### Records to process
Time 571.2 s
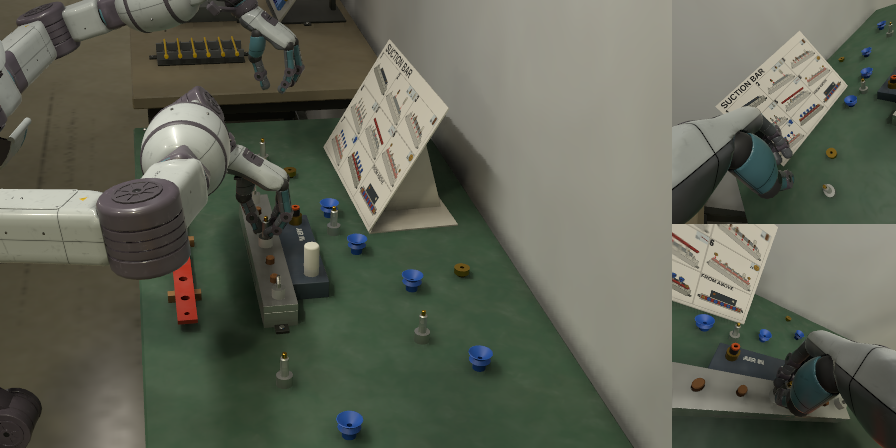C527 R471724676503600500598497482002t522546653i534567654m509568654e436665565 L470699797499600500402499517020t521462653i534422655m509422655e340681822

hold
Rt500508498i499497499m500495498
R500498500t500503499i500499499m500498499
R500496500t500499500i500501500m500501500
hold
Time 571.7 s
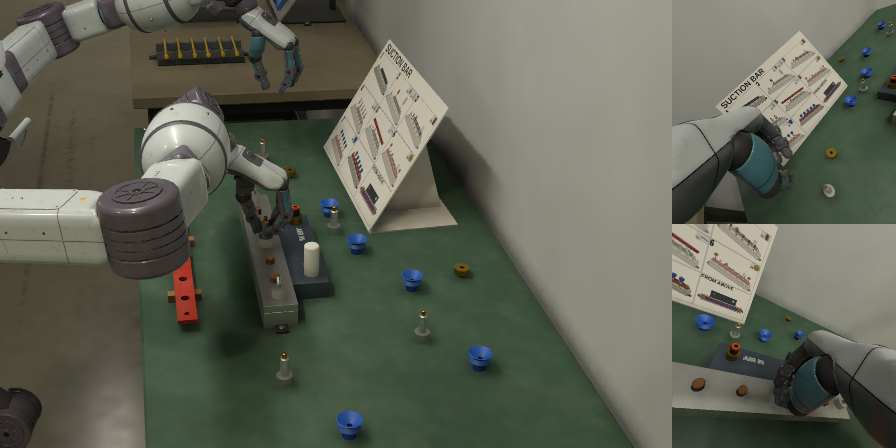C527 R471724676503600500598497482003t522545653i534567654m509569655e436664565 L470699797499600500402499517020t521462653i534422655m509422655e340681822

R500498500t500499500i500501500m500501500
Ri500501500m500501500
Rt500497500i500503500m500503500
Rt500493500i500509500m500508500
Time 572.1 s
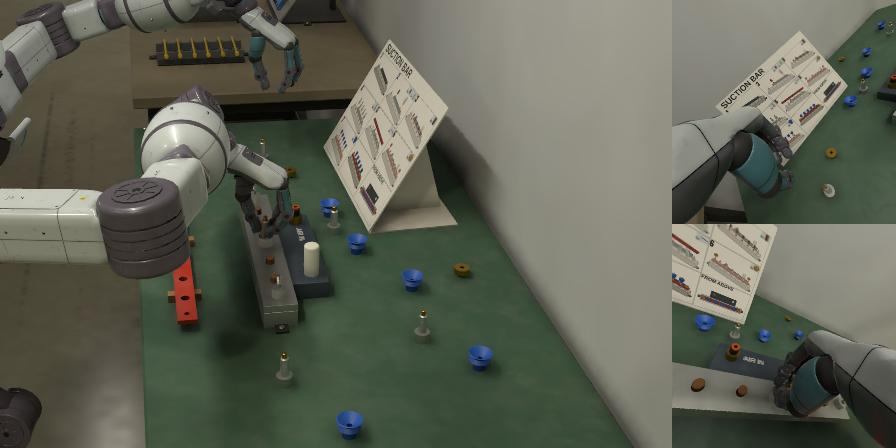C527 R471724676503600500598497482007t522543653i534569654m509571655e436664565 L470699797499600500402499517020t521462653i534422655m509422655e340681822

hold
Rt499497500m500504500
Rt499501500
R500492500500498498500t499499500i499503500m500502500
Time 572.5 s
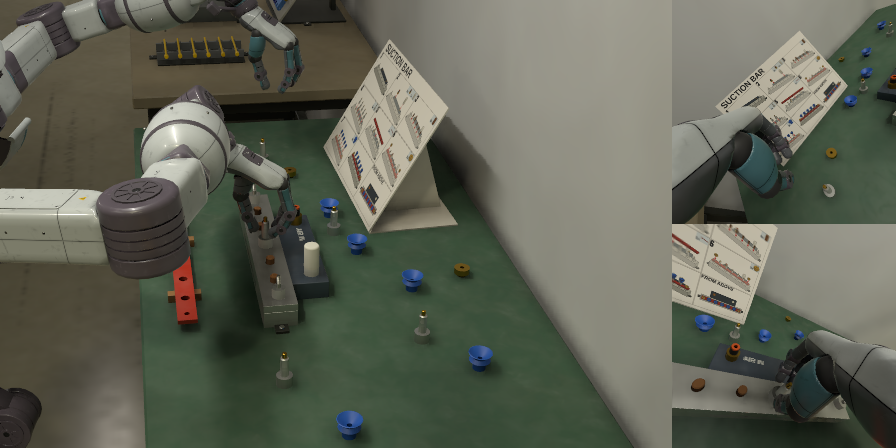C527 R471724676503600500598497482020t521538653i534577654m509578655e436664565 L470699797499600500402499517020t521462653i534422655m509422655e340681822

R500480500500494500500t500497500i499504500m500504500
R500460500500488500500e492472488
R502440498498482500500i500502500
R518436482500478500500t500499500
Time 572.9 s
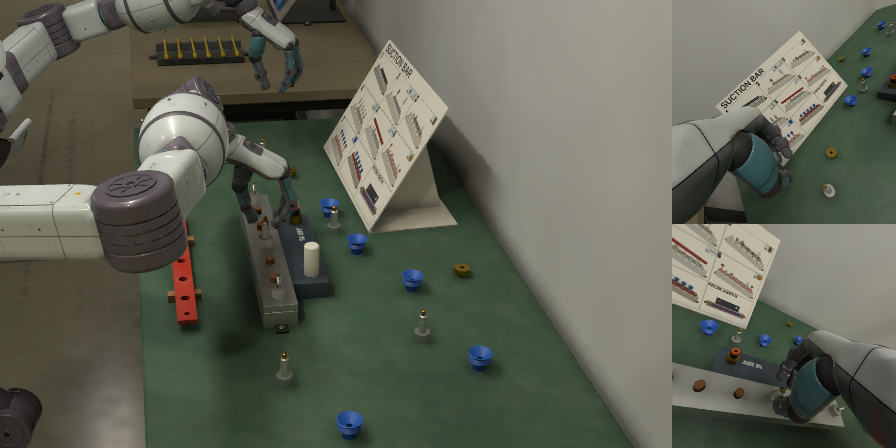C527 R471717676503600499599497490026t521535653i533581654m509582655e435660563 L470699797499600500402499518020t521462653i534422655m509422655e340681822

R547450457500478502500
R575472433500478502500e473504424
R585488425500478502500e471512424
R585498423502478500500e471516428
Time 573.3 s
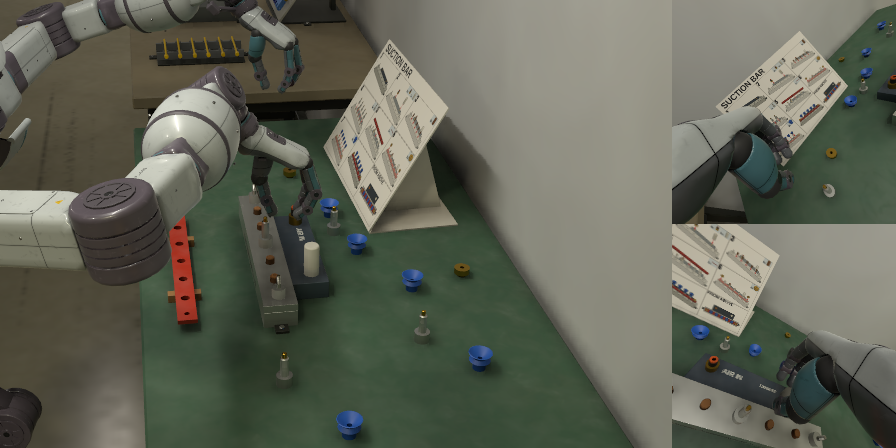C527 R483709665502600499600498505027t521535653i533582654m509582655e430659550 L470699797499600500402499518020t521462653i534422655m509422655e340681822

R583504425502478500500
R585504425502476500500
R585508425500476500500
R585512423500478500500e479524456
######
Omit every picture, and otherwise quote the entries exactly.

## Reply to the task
Time 571.2 s
C527 R471724676503600500598497482002t522546653i534567654m509568654e436665565 L470699797499600500402499517020t521462653i534422655m509422655e340681822

hold
Rt500508498i499497499m500495498
R500498500t500503499i500499499m500498499
R500496500t500499500i500501500m500501500
hold
Time 571.7 s
C527 R471724676503600500598497482003t522545653i534567654m509569655e436664565 L470699797499600500402499517020t521462653i534422655m509422655e340681822

R500498500t500499500i500501500m500501500
Ri500501500m500501500
Rt500497500i500503500m500503500
Rt500493500i500509500m500508500
Time 572.1 s
C527 R471724676503600500598497482007t522543653i534569654m509571655e436664565 L470699797499600500402499517020t521462653i534422655m509422655e340681822

hold
Rt499497500m500504500
Rt499501500
R500492500500498498500t499499500i499503500m500502500
Time 572.5 s
C527 R471724676503600500598497482020t521538653i534577654m509578655e436664565 L470699797499600500402499517020t521462653i534422655m509422655e340681822

R500480500500494500500t500497500i499504500m500504500
R500460500500488500500e492472488
R502440498498482500500i500502500
R518436482500478500500t500499500
Time 572.9 s
C527 R471717676503600499599497490026t521535653i533581654m509582655e435660563 L470699797499600500402499518020t521462653i534422655m509422655e340681822

R547450457500478502500
R575472433500478502500e473504424
R585488425500478502500e471512424
R585498423502478500500e471516428
Time 573.3 s
C527 R483709665502600499600498505027t521535653i533582654m509582655e430659550 L470699797499600500402499518020t521462653i534422655m509422655e340681822

R583504425502478500500
R585504425502476500500
R585508425500476500500
R585512423500478500500e479524456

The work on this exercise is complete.